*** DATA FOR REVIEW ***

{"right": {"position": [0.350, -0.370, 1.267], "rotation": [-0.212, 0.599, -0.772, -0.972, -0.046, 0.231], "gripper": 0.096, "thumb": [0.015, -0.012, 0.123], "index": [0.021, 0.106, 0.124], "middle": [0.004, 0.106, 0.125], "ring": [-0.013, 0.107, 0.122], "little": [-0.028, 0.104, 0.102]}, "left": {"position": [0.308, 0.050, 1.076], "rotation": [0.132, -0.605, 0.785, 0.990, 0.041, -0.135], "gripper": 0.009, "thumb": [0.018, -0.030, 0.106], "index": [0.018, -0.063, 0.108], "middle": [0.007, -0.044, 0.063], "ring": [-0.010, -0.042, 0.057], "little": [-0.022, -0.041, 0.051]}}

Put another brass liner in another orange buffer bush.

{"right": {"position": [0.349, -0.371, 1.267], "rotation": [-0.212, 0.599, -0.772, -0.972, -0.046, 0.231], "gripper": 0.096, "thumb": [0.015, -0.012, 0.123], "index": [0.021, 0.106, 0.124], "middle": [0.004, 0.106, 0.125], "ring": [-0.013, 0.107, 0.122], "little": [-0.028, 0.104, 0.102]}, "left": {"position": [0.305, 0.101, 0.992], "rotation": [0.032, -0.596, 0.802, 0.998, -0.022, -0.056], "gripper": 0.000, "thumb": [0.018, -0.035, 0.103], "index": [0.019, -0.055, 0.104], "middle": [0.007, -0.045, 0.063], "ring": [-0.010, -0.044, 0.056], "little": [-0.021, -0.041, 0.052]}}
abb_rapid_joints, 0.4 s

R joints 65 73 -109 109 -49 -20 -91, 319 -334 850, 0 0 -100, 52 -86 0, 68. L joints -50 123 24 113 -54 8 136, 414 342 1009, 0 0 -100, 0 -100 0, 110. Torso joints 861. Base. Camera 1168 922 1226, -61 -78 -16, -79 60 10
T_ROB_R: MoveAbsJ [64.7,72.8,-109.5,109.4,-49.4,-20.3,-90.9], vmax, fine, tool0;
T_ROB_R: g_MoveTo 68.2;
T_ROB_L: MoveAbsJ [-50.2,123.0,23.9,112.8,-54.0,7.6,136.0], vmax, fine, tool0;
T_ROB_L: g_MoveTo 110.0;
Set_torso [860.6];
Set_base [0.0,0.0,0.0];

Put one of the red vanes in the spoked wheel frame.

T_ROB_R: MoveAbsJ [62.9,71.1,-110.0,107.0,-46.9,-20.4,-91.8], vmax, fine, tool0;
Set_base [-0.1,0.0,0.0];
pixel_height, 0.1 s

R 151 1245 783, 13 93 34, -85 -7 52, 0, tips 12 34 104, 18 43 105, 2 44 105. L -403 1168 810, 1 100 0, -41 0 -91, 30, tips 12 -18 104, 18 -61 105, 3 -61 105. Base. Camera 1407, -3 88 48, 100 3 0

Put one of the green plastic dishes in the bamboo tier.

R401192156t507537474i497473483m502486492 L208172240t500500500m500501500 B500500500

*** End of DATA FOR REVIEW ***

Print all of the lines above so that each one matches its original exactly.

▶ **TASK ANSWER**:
{"right": {"position": [0.350, -0.370, 1.267], "rotation": [-0.212, 0.599, -0.772, -0.972, -0.046, 0.231], "gripper": 0.096, "thumb": [0.015, -0.012, 0.123], "index": [0.021, 0.106, 0.124], "middle": [0.004, 0.106, 0.125], "ring": [-0.013, 0.107, 0.122], "little": [-0.028, 0.104, 0.102]}, "left": {"position": [0.308, 0.050, 1.076], "rotation": [0.132, -0.605, 0.785, 0.990, 0.041, -0.135], "gripper": 0.009, "thumb": [0.018, -0.030, 0.106], "index": [0.018, -0.063, 0.108], "middle": [0.007, -0.044, 0.063], "ring": [-0.010, -0.042, 0.057], "little": [-0.022, -0.041, 0.051]}}

Put another brass liner in another orange buffer bush.

{"right": {"position": [0.349, -0.371, 1.267], "rotation": [-0.212, 0.599, -0.772, -0.972, -0.046, 0.231], "gripper": 0.096, "thumb": [0.015, -0.012, 0.123], "index": [0.021, 0.106, 0.124], "middle": [0.004, 0.106, 0.125], "ring": [-0.013, 0.107, 0.122], "little": [-0.028, 0.104, 0.102]}, "left": {"position": [0.305, 0.101, 0.992], "rotation": [0.032, -0.596, 0.802, 0.998, -0.022, -0.056], "gripper": 0.000, "thumb": [0.018, -0.035, 0.103], "index": [0.019, -0.055, 0.104], "middle": [0.007, -0.045, 0.063], "ring": [-0.010, -0.044, 0.056], "little": [-0.021, -0.041, 0.052]}}
abb_rapid_joints, 0.4 s

R joints 65 73 -109 109 -49 -20 -91, 319 -334 850, 0 0 -100, 52 -86 0, 68. L joints -50 123 24 113 -54 8 136, 414 342 1009, 0 0 -100, 0 -100 0, 110. Torso joints 861. Base. Camera 1168 922 1226, -61 -78 -16, -79 60 10
T_ROB_R: MoveAbsJ [64.7,72.8,-109.5,109.4,-49.4,-20.3,-90.9], vmax, fine, tool0;
T_ROB_R: g_MoveTo 68.2;
T_ROB_L: MoveAbsJ [-50.2,123.0,23.9,112.8,-54.0,7.6,136.0], vmax, fine, tool0;
T_ROB_L: g_MoveTo 110.0;
Set_torso [860.6];
Set_base [0.0,0.0,0.0];

Put one of the red vanes in the spoked wheel frame.

T_ROB_R: MoveAbsJ [62.9,71.1,-110.0,107.0,-46.9,-20.4,-91.8], vmax, fine, tool0;
Set_base [-0.1,0.0,0.0];
pixel_height, 0.1 s

R 151 1245 783, 13 93 34, -85 -7 52, 0, tips 12 34 104, 18 43 105, 2 44 105. L -403 1168 810, 1 100 0, -41 0 -91, 30, tips 12 -18 104, 18 -61 105, 3 -61 105. Base. Camera 1407, -3 88 48, 100 3 0

Put one of the green plastic dishes in the bamboo tier.

R401192156t507537474i497473483m502486492 L208172240t500500500m500501500 B500500500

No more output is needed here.